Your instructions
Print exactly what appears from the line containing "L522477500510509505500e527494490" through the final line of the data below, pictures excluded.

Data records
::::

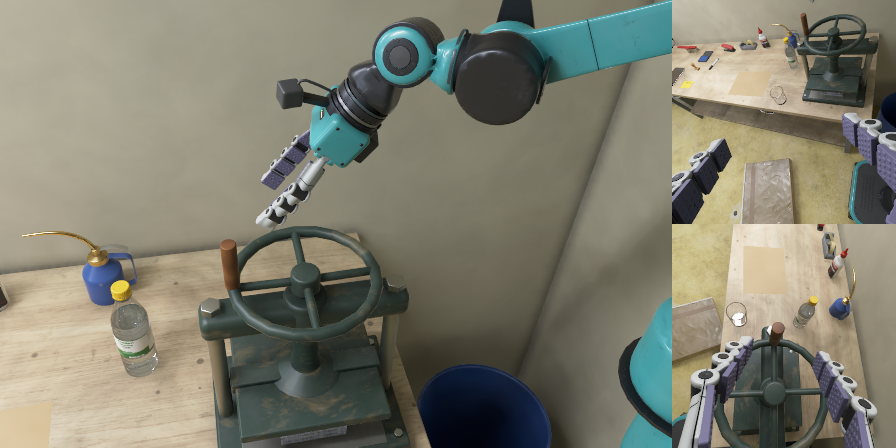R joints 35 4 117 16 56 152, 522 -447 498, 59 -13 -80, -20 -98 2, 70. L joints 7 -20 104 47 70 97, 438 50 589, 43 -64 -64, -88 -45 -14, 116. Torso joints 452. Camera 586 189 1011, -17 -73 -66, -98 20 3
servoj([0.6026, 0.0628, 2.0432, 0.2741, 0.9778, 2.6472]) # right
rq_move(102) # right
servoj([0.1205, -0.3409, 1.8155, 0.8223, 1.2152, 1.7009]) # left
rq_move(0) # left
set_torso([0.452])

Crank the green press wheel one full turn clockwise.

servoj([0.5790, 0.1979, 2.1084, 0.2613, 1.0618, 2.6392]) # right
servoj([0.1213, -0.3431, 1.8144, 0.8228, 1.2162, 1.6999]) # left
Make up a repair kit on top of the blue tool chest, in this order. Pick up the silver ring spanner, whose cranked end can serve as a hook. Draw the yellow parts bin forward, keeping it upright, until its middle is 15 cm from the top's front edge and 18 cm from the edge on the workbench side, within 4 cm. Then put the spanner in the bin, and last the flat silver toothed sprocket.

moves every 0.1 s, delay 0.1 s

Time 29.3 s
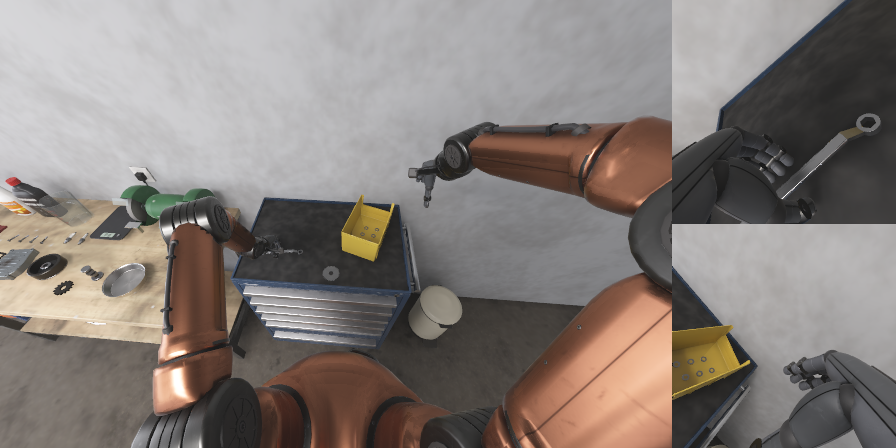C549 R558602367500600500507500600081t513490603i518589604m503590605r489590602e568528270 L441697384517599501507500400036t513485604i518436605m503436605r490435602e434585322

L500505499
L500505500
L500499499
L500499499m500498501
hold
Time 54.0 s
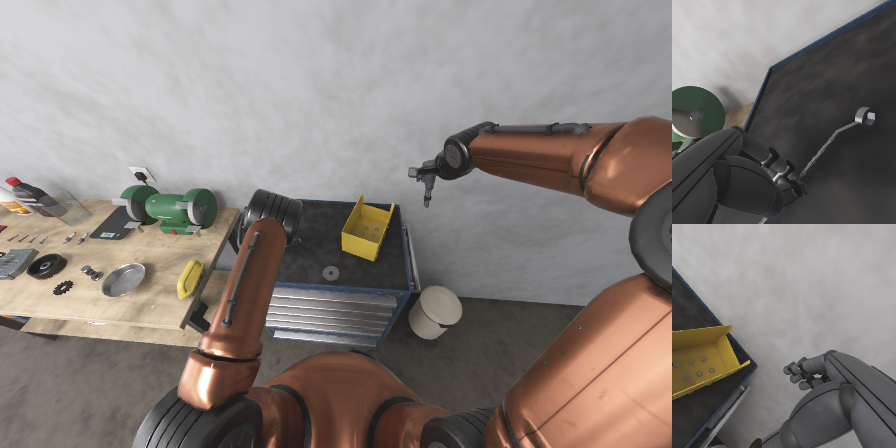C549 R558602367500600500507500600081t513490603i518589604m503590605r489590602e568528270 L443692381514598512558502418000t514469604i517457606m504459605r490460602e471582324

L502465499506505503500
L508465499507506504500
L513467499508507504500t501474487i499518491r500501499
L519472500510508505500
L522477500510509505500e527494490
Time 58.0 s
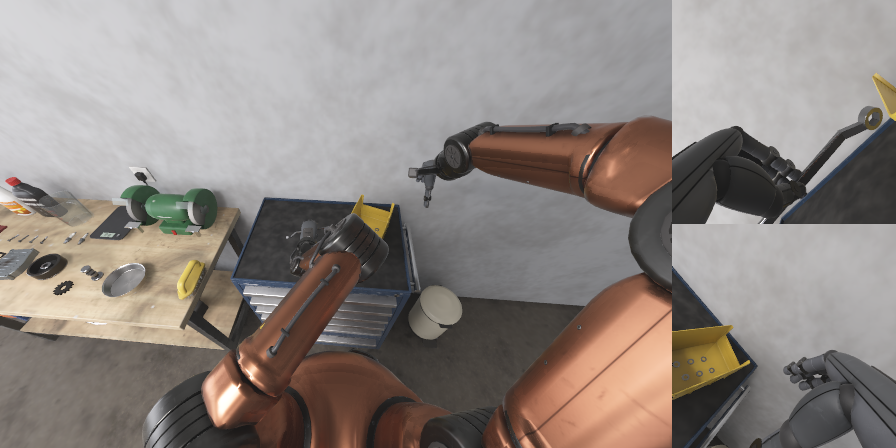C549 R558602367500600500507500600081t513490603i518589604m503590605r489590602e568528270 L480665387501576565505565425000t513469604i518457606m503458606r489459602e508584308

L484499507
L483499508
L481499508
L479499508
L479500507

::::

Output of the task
L522477500510509505500e527494490
Time 58.0 s
C549 R558602367500600500507500600081t513490603i518589604m503590605r489590602e568528270 L480665387501576565505565425000t513469604i518457606m503458606r489459602e508584308

L484499507
L483499508
L481499508
L479499508
L479500507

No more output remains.